Frederick loved exotic animals in general: his mobile zoo, with which he impressed the cold cities of Northern Italy and Europe, included hounds, elephants, giraffes, cheetahs, lynxes, leopards and exotic birds.
He was also alleged to have carried out a
Language deprivation experiment, having young infants
raised without human interaction in an attempt to determine if there was a
natural language that they might demonstrate once their voices matured. It is claimed he was seeking to discover what language would have been imparted unto
Adam and Eve by God. The experiments were recorded by the monk
Salimbene di Adam (who despised Frederick) in his
Chronicles, who wrote that Frederick bade
"foster-mothers and nurses to suckle and bathe and wash the children, but in no ways to prattle or speak with them; for he would have learnt whether they would speak the Hebrew language (which had been the first), or Greek, or Latin, or Arabic, or perchance the tongue of their parents of whom they had been born. But he laboured in vain, for the children could not live without clappings of the hands, and gestures, and gladness of countenance, and blandishments."

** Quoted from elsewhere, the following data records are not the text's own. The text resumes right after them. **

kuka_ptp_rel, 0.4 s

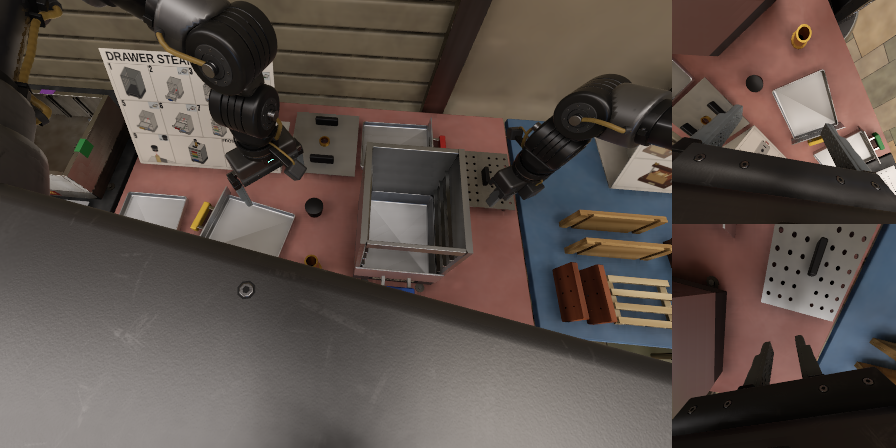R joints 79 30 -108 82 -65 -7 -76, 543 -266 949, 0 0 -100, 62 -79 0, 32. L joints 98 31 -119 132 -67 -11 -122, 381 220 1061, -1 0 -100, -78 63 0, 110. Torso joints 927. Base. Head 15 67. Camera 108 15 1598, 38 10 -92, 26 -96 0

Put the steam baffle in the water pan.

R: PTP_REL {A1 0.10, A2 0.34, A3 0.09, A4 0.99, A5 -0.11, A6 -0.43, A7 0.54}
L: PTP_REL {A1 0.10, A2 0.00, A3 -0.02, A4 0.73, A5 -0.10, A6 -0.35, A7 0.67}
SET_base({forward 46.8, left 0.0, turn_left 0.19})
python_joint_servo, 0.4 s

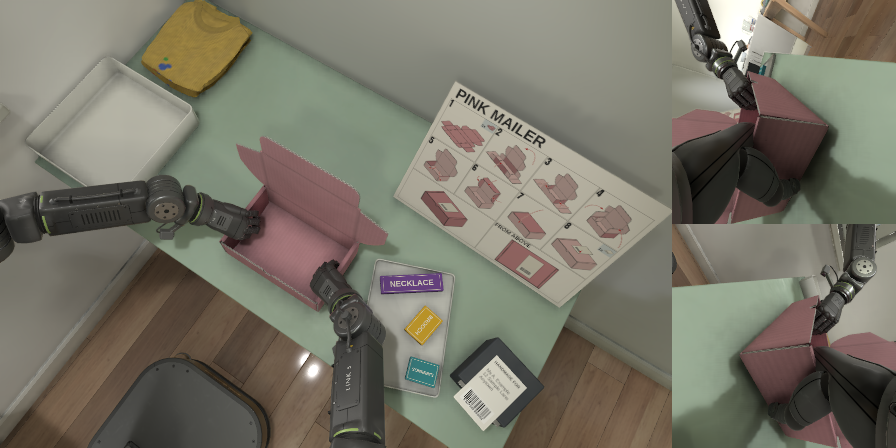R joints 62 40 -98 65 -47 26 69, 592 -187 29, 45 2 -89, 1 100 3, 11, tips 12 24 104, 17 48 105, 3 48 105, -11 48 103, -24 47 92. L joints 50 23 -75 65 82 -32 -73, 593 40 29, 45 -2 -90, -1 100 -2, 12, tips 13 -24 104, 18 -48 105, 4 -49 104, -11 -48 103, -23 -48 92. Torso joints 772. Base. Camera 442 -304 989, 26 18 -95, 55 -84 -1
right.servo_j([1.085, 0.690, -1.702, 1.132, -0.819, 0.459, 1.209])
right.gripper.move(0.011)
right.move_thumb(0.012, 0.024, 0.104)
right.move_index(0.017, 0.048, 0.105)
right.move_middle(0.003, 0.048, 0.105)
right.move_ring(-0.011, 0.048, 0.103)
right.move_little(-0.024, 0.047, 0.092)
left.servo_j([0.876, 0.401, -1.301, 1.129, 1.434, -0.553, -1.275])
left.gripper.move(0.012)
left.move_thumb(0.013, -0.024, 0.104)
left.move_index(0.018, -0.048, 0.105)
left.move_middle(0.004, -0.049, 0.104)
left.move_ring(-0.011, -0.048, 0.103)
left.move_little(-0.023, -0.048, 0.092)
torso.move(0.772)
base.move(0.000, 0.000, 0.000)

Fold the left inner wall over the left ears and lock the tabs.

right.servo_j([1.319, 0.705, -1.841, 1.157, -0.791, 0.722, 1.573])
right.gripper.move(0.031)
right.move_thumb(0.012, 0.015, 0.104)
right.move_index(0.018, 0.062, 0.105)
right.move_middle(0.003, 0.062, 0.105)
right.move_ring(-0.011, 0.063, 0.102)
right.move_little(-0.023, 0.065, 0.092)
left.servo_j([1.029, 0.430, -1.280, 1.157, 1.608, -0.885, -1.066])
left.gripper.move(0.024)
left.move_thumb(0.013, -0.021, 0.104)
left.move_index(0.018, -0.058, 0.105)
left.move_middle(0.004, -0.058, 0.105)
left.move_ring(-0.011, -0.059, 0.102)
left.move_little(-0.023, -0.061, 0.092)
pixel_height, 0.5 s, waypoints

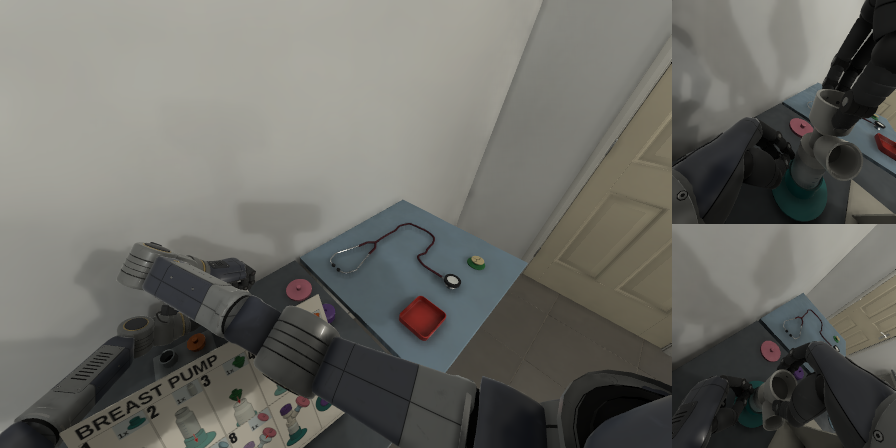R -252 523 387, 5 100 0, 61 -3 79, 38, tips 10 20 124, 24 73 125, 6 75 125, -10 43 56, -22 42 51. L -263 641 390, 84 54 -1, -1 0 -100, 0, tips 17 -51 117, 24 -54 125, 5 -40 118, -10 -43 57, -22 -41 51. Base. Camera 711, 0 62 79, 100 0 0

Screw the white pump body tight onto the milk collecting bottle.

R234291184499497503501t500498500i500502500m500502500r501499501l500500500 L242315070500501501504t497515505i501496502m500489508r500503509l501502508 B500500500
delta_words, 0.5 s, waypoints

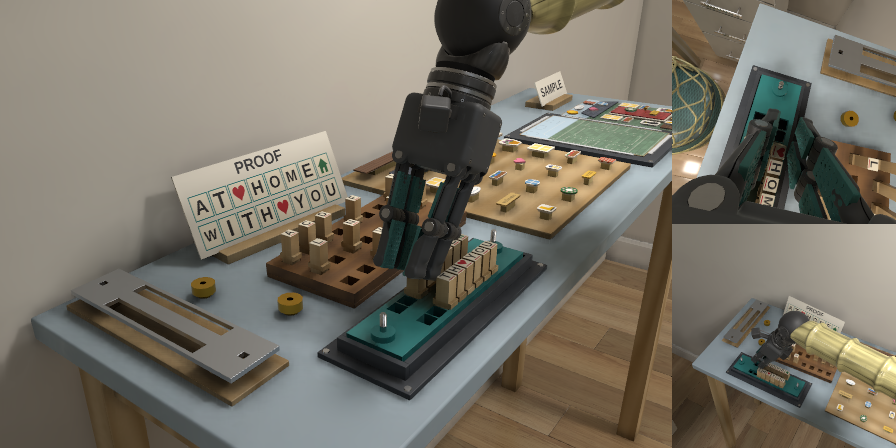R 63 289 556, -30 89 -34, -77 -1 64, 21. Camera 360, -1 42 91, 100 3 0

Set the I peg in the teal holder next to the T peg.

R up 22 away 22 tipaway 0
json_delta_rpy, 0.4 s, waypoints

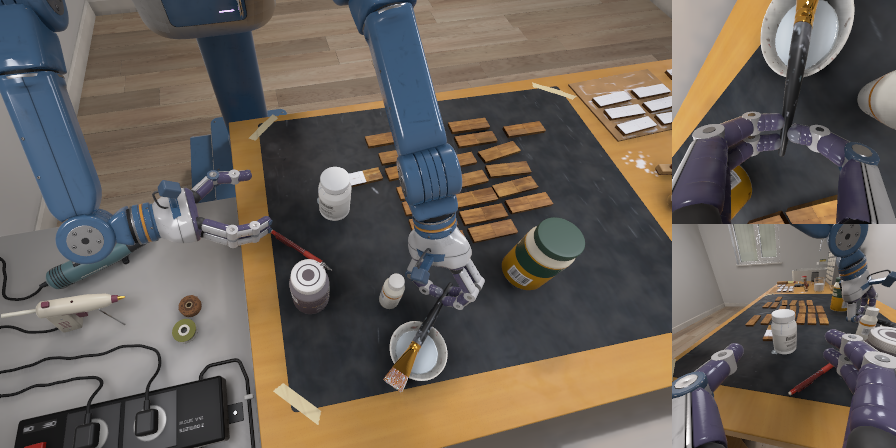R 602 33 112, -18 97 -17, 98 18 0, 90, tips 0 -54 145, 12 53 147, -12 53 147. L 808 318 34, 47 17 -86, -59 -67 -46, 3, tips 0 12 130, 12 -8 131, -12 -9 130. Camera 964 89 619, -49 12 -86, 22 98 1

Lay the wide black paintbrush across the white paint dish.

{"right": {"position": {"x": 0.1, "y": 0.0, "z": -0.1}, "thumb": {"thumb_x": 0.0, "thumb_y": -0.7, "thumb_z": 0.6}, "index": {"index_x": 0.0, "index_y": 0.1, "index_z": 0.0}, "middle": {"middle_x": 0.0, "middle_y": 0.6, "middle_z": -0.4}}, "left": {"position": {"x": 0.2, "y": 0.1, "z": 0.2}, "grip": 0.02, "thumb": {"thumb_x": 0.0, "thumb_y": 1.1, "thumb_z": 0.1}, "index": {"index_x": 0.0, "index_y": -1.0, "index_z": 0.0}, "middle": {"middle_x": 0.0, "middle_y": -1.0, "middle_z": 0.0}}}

Frederick was also interested in the stars, and his court was host to many astrologers and astronomers. He often sent letters to the leading scholars of the time (not only in Europe) asking for solutions to questions of science, mathematics and physics.
A Damascene chronicler,
Sibt ibn al-Jawzi, left a physical description of Frederick based on the testimony of those who had seen the emperor in person in Jerusalem: "The Emperor was covered with red hair, was bald and myopic. Had he been a slave, he would not have fetched 200 dirhams at market." Frederick's eyes were described variously as blue, or "green like those of a serpent".